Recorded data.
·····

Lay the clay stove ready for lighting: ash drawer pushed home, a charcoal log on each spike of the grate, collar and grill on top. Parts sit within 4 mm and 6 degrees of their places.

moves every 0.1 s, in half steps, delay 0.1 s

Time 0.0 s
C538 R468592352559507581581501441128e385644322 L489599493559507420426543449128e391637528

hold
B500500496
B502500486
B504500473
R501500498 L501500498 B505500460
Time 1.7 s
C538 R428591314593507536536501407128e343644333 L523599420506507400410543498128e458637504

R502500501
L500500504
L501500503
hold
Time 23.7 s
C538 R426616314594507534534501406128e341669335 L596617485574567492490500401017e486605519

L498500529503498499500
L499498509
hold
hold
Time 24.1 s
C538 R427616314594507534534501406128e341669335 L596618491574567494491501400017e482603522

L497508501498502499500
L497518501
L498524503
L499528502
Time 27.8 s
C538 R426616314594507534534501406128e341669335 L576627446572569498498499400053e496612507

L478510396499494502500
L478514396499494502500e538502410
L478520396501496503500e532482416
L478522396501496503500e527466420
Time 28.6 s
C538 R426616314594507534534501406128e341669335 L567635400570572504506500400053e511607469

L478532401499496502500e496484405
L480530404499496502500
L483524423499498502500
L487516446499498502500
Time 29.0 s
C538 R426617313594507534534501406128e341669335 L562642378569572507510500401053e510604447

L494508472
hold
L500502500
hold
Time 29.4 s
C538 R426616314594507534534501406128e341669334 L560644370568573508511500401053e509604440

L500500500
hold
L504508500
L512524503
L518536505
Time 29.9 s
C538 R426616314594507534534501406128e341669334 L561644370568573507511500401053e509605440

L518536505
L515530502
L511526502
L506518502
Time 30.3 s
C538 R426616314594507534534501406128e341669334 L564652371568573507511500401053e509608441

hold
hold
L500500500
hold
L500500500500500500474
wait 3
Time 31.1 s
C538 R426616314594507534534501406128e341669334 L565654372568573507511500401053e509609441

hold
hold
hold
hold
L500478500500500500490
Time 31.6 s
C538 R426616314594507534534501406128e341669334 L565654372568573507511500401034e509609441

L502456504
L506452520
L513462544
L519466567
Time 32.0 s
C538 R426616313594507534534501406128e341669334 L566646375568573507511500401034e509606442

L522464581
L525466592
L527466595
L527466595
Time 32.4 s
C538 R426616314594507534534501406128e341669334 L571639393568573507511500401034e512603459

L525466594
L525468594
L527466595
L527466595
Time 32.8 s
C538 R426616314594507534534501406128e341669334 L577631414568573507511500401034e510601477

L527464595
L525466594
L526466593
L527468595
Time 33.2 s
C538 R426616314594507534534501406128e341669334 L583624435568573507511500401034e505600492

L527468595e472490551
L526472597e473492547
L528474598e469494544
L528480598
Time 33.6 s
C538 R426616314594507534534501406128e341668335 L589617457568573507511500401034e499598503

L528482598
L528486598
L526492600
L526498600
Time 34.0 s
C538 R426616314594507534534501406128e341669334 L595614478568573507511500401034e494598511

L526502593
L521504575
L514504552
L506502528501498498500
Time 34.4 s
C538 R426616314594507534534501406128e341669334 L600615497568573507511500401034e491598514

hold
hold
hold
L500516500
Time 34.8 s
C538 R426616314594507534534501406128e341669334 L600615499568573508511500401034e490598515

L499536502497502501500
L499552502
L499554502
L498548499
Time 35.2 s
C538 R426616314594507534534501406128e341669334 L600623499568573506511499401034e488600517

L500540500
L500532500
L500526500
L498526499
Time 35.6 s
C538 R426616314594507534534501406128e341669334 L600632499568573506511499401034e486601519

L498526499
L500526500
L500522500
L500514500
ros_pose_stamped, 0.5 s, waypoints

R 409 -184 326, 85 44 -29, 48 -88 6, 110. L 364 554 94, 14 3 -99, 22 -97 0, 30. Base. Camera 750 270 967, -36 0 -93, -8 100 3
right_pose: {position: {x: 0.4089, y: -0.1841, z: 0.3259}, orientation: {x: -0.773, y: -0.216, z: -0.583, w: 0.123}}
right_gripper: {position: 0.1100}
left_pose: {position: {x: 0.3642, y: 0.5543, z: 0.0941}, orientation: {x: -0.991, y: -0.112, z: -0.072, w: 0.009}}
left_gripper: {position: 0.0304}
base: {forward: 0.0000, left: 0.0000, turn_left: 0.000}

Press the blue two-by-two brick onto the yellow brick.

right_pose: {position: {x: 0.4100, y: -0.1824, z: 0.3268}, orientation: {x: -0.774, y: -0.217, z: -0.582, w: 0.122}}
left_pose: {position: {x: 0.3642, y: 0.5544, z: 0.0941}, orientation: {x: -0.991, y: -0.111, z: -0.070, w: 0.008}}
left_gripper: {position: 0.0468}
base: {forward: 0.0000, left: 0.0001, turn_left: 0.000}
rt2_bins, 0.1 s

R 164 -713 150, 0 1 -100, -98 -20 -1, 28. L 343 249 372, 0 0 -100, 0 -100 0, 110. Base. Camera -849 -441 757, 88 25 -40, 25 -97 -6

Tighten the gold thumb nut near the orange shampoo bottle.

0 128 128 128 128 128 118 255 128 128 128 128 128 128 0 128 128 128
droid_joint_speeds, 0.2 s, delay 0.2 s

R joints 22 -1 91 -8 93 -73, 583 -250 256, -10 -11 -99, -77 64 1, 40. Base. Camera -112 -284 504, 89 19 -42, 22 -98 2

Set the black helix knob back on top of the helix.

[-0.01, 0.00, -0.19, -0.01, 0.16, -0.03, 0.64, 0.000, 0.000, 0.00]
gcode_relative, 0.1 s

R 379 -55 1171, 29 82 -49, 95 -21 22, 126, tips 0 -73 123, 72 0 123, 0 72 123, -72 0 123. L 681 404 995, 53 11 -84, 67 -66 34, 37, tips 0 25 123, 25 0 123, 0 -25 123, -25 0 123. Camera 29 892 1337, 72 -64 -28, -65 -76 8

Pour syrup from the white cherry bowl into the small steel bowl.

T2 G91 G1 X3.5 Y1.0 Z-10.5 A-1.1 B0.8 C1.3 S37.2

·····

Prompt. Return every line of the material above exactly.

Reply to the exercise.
Lay the clay stove ready for lighting: ash drawer pushed home, a charcoal log on each spike of the grate, collar and grill on top. Parts sit within 4 mm and 6 degrees of their places.

moves every 0.1 s, in half steps, delay 0.1 s

Time 0.0 s
C538 R468592352559507581581501441128e385644322 L489599493559507420426543449128e391637528

hold
B500500496
B502500486
B504500473
R501500498 L501500498 B505500460
Time 1.7 s
C538 R428591314593507536536501407128e343644333 L523599420506507400410543498128e458637504

R502500501
L500500504
L501500503
hold
Time 23.7 s
C538 R426616314594507534534501406128e341669335 L596617485574567492490500401017e486605519

L498500529503498499500
L499498509
hold
hold
Time 24.1 s
C538 R427616314594507534534501406128e341669335 L596618491574567494491501400017e482603522

L497508501498502499500
L497518501
L498524503
L499528502
Time 27.8 s
C538 R426616314594507534534501406128e341669335 L576627446572569498498499400053e496612507

L478510396499494502500
L478514396499494502500e538502410
L478520396501496503500e532482416
L478522396501496503500e527466420
Time 28.6 s
C538 R426616314594507534534501406128e341669335 L567635400570572504506500400053e511607469

L478532401499496502500e496484405
L480530404499496502500
L483524423499498502500
L487516446499498502500
Time 29.0 s
C538 R426617313594507534534501406128e341669335 L562642378569572507510500401053e510604447

L494508472
hold
L500502500
hold
Time 29.4 s
C538 R426616314594507534534501406128e341669334 L560644370568573508511500401053e509604440

L500500500
hold
L504508500
L512524503
L518536505
Time 29.9 s
C538 R426616314594507534534501406128e341669334 L561644370568573507511500401053e509605440

L518536505
L515530502
L511526502
L506518502
Time 30.3 s
C538 R426616314594507534534501406128e341669334 L564652371568573507511500401053e509608441

hold
hold
L500500500
hold
L500500500500500500474
wait 3
Time 31.1 s
C538 R426616314594507534534501406128e341669334 L565654372568573507511500401053e509609441

hold
hold
hold
hold
L500478500500500500490
Time 31.6 s
C538 R426616314594507534534501406128e341669334 L565654372568573507511500401034e509609441

L502456504
L506452520
L513462544
L519466567
Time 32.0 s
C538 R426616313594507534534501406128e341669334 L566646375568573507511500401034e509606442

L522464581
L525466592
L527466595
L527466595
Time 32.4 s
C538 R426616314594507534534501406128e341669334 L571639393568573507511500401034e512603459

L525466594
L525468594
L527466595
L527466595
Time 32.8 s
C538 R426616314594507534534501406128e341669334 L577631414568573507511500401034e510601477

L527464595
L525466594
L526466593
L527468595
Time 33.2 s
C538 R426616314594507534534501406128e341669334 L583624435568573507511500401034e505600492

L527468595e472490551
L526472597e473492547
L528474598e469494544
L528480598
Time 33.6 s
C538 R426616314594507534534501406128e341668335 L589617457568573507511500401034e499598503

L528482598
L528486598
L526492600
L526498600
Time 34.0 s
C538 R426616314594507534534501406128e341669334 L595614478568573507511500401034e494598511

L526502593
L521504575
L514504552
L506502528501498498500
Time 34.4 s
C538 R426616314594507534534501406128e341669334 L600615497568573507511500401034e491598514

hold
hold
hold
L500516500
Time 34.8 s
C538 R426616314594507534534501406128e341669334 L600615499568573508511500401034e490598515

L499536502497502501500
L499552502
L499554502
L498548499
Time 35.2 s
C538 R426616314594507534534501406128e341669334 L600623499568573506511499401034e488600517

L500540500
L500532500
L500526500
L498526499
Time 35.6 s
C538 R426616314594507534534501406128e341669334 L600632499568573506511499401034e486601519

L498526499
L500526500
L500522500
L500514500
ros_pose_stamped, 0.5 s, waypoints

R 409 -184 326, 85 44 -29, 48 -88 6, 110. L 364 554 94, 14 3 -99, 22 -97 0, 30. Base. Camera 750 270 967, -36 0 -93, -8 100 3
right_pose: {position: {x: 0.4089, y: -0.1841, z: 0.3259}, orientation: {x: -0.773, y: -0.216, z: -0.583, w: 0.123}}
right_gripper: {position: 0.1100}
left_pose: {position: {x: 0.3642, y: 0.5543, z: 0.0941}, orientation: {x: -0.991, y: -0.112, z: -0.072, w: 0.009}}
left_gripper: {position: 0.0304}
base: {forward: 0.0000, left: 0.0000, turn_left: 0.000}

Press the blue two-by-two brick onto the yellow brick.

right_pose: {position: {x: 0.4100, y: -0.1824, z: 0.3268}, orientation: {x: -0.774, y: -0.217, z: -0.582, w: 0.122}}
left_pose: {position: {x: 0.3642, y: 0.5544, z: 0.0941}, orientation: {x: -0.991, y: -0.111, z: -0.070, w: 0.008}}
left_gripper: {position: 0.0468}
base: {forward: 0.0000, left: 0.0001, turn_left: 0.000}
rt2_bins, 0.1 s

R 164 -713 150, 0 1 -100, -98 -20 -1, 28. L 343 249 372, 0 0 -100, 0 -100 0, 110. Base. Camera -849 -441 757, 88 25 -40, 25 -97 -6

Tighten the gold thumb nut near the orange shampoo bottle.

0 128 128 128 128 128 118 255 128 128 128 128 128 128 0 128 128 128
droid_joint_speeds, 0.2 s, delay 0.2 s

R joints 22 -1 91 -8 93 -73, 583 -250 256, -10 -11 -99, -77 64 1, 40. Base. Camera -112 -284 504, 89 19 -42, 22 -98 2

Set the black helix knob back on top of the helix.

[-0.01, 0.00, -0.19, -0.01, 0.16, -0.03, 0.64, 0.000, 0.000, 0.00]
gcode_relative, 0.1 s

R 379 -55 1171, 29 82 -49, 95 -21 22, 126, tips 0 -73 123, 72 0 123, 0 72 123, -72 0 123. L 681 404 995, 53 11 -84, 67 -66 34, 37, tips 0 25 123, 25 0 123, 0 -25 123, -25 0 123. Camera 29 892 1337, 72 -64 -28, -65 -76 8

Pour syrup from the white cherry bowl into the small steel bowl.

T2 G91 G1 X3.5 Y1.0 Z-10.5 A-1.1 B0.8 C1.3 S37.2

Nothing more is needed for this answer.